= Frederick German Detweiler =

American sociologist (1881–1960)

Frederick German Detweiler (March 4, 1881–1960) was an American sociologist and expert on race relations, best known for his 1922 book The Negro Press in the United States, published by University of Chicago Press. At the time of his death he was professor emeritus of Sociology at Denison University and a Fellow Emeritus of the American Sociological Association.

==Life and career==
Detweiler was born in Louisville, Kentucky in 1881 and graduated from high school in Kansas City, Missouri in 1897. In 1908 he earned a degree from Rochester Theological Seminary (now Colgate Rochester Crozer Divinity School) in Rochester, New York, and became a Baptist clergyman. He served parishes in several Ohio cities, and was active in Baptist organizations at the state and national levels.

In 1915 he enrolled as an undergraduate at Denison University in Granville, Ohio and began serving on the faculty while earning a B.A. degree, awarded in 1917. In 1919 Denison awarded him an M.A. degree, and in 1922 Detweiler earned a PhD from the University of Chicago where he studied under Robert E. Park. That same year he published The Negro Press in the United States, the first sociological study of the subject. Detweiler returned to Denison where he taught sociology and later became head of the sociology department and the university's Dean of Men. After retiring from Dennison in 1949, he taught at Wheaton College and several other universities including the University of Colorado.

Detweiler died in Dallas, Texas on March 31, 1960. He had two children: a daughter, Muriel, and a son, Frederick O. Detweiler (1911–1991), who became an executive in the aircraft industry.

==Principal works==

===The Negro Press in the United States===
The Negro Press in the United States was described by Jeffrey Babcock Perry as a major study on the subject, and in 1992 it was still considered an "indispensable reference" on African-American urban migration. Building on Robert T. Kerlin's The Voice of the Negro (1920), Detweiler's book sought to inform the white community about the largely-ignored Negro news media, which in the early 1920s included about 500 printed publications in the United States. At a time when interest in the immigrant press was high, owning largely to recent concerns of native-born Americans about immigrants' wartime loyalties, The Negro Press in the United States dismissed suspicions that black media had sympathized with Germany during World War I. Such suspicions, wrote Detweiler, were "the result of a few sporadic utterances." Detweiler also concluded that there was little evidence of sympathy for bolshevism or socialism in the African-American press at the time. According to Shirley E. Thompson, Detweiler's study was "ultimately a vindication of the protest role of the black press", a role that was "reassuringly American in tone".

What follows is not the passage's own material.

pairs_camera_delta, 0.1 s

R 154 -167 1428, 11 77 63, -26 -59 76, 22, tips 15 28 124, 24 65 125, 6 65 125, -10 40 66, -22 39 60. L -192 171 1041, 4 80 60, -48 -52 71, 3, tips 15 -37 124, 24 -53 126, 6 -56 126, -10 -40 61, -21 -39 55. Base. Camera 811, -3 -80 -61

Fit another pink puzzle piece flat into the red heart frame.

==="The Rise of Modern Race Antagonisms"===
"The Rise of Modern Race Antagonisms" was published in the American Journal of Sociology in March, 1932 and takes a broadly historic view of race consciousness and conflict. "In the ancient world," Detweiler wrote, "wars and animosities between states do not seem to have been felt as antagonisms of race," though he did acknowledge sharp distinctions had been made between Greeks and barbarians. In the Oxford English Dictionary, the first reference he could find to race, in its contemporary 20th century meaning, was in relation to a natural history book written by Oliver Goldsmith, published in 1774. Detweiler cited the work of 18th century scholars (Linnaeus and Blumenbach) in establishing racial classifications, and the experience of white Americans in racializing Native Americans. He also thought the development of the European slave trade, with origins in the 14th and 15th centuries, had an "effect on the rank and file of English-speaking people {which} was to make all slaves members of a permanently inferior caste. All Africans, also, were thought of as potential slaves."

According to Detweiler, a work on comparative grammar by the German linguist Franz Bopp (A comparative grammar of the Sanskrit, Zend, Greek, Latin, Lithuanian, Gothic, German, and Sclavonic languages), whose first volume was published in 1833, "lent tremendous impetus to the idea of an Aryan race and its superiority."
While maintaining a belief that race differences were superficial, Detweiler concluded in 1932 that "in the world in which we live there is now a powerful belief that race is a hidden and decisive force lurking, tigerlike, in the essential makeup of the man above, the man below, or the man outside."